Partout en Afrique, la langue française constitue un précieux outil de mobilité sociale. Je salue, à cet égard, le rôle particulier joué par le réseau des institutions francophones dans le monde.

C’est pourquoi J’encourage notre Organisation à maintenir et à renforcer ses programmes en matière de culture et d’éducation et réaffirme, à cet égard, l’engagement du Royaume du Maroc.

Maintenant, cela ne pourra pas suffire si cette démarche ne s’accompagne pas des moyens à mettre en œuvre par nos sociétés pour améliorer les conditions de vie des populations. C’est guidés par cette impérieuse nécessité que nous nous attelons au sein des instances internationales, en particulier avec le soutien de l’UNESCO, à la préparation les Objectifs du Développement Durable de l’après 2015.

C’est aussi pourquoi nous tenons à réaffirmer le soutien du Royaume du Maroc à la nouvelle programmation économique de l’OIF, dont le Maroc a assuré la Présidence du comité ad hoc.

Excellences, Mesdames et Messieurs,

La Francophonie est une conversation d’une riche effervescence à l’échelle planétaire, nourrie par un foisonnement de créations, de littératures et d’expressions artistiques nationales, dynamiques et variées, qui expriment chacune un génie propre, une vision d’un monde à l’unisson.

C’est une Francophonie qui ne tourne pas le dos aux originalités, tout comme les originalités ne lui tournent pas le dos.

Près de 274 millions de personnes pratiquent aujourd’hui le français dans le monde. Ce chiffre devrait tripler en 2050.

Il ne tient qu’à nous de transformer la réalité du dynamisme démographique des mondes francophones en une force culturelle, économique et politique.

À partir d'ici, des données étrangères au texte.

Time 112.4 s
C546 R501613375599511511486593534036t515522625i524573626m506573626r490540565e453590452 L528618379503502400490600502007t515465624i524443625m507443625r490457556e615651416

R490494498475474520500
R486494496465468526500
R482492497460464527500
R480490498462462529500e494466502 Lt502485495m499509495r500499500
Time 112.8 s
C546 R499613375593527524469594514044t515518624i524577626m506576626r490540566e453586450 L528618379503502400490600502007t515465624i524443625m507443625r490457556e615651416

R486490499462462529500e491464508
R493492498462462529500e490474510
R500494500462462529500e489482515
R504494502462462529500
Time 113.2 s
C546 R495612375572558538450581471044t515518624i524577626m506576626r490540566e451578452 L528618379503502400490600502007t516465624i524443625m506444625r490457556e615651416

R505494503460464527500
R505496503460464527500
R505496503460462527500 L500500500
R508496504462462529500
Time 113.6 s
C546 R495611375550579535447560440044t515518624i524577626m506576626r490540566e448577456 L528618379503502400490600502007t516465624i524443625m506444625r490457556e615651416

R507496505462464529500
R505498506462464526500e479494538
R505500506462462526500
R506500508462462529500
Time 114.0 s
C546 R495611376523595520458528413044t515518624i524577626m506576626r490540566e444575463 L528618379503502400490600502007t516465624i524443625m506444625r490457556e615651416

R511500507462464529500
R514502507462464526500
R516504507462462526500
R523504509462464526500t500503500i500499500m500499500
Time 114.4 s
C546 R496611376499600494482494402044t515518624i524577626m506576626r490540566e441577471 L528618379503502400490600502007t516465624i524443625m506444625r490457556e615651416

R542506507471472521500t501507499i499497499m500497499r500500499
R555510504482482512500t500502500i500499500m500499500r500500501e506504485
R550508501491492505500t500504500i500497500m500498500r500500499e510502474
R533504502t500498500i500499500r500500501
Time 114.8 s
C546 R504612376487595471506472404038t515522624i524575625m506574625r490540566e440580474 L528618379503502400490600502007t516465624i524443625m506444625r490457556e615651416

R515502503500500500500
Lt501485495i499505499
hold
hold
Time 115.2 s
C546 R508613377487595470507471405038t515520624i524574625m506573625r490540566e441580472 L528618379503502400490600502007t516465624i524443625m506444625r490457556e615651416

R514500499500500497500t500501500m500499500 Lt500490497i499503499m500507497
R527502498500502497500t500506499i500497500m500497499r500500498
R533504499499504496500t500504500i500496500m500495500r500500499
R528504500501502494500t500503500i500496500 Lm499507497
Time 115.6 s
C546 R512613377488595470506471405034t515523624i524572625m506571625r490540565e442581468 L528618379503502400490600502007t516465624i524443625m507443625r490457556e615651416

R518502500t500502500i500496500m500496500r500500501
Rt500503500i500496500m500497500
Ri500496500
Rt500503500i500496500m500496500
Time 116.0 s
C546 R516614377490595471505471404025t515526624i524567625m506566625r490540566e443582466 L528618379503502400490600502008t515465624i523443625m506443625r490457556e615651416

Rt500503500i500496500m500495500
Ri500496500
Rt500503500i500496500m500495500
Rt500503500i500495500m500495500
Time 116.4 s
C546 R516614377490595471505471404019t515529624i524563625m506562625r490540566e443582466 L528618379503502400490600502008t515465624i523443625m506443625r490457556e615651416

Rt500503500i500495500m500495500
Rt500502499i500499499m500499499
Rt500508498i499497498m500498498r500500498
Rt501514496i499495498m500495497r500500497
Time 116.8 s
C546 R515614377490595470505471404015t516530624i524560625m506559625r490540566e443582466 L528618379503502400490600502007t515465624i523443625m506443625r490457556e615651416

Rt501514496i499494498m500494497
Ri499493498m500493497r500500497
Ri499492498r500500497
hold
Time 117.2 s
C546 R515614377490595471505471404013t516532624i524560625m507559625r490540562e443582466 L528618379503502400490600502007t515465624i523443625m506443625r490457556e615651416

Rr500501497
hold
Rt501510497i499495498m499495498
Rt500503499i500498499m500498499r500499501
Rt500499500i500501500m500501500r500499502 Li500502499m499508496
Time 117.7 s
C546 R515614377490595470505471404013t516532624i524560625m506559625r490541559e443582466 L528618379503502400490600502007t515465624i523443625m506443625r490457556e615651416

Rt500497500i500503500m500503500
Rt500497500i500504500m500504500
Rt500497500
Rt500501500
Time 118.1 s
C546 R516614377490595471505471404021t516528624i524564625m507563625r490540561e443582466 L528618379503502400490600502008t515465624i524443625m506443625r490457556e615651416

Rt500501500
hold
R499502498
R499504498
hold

L’espace francophone commun doit être cultivé avec soin comme un atout singulier dans un monde où l’intégration économique et politique s’organise, de plus en plus, autour de groupements régionaux où les partenaires partagent un même socle de valeurs et de sensibilités.

Dans ce contexte, la Francophonie représente une opportunité réelle pour tempérer les rigueurs de la mondialisation et pour assurer, par la coopération, un changement durable sur le terrain. Les vertus de notre groupement doublent en intensité grâce au développement des technologies de l’information qui nous rapprochent davantage.

C’est donc un rapport naturel qui lie les pays francophones par-delà les Continents, souvent sans forcément repasser par le Nord. Le dynamisme des groupes de médias francophones Marocains en Afrique, en matière de radio et de presse écrite par exemple, témoigne des dimensions multiples et mutuellement bénéfiques que peut prendre la coopération Sud-Sud.

L’existence d’une passerelle francophone dépasse le simple usage de la langue; c’est une opportunité de rayonnement pour chacune de nos nations et un outil de progrès pour nos peuples.

Je suis persuadé que le Sommet de Dakar permettra et encouragera, à travers ses heureuses initiatives comme “le Village de la Francophonie” ou sa “Rencontre économique de Haut Niveau”, des échanges féconds et aboutira à des conclusions pertinentes et opérationnelles.

Je vous remercie de votre attention.

Wassalamou alaikoum warahmatoullahi wabarakatouh”.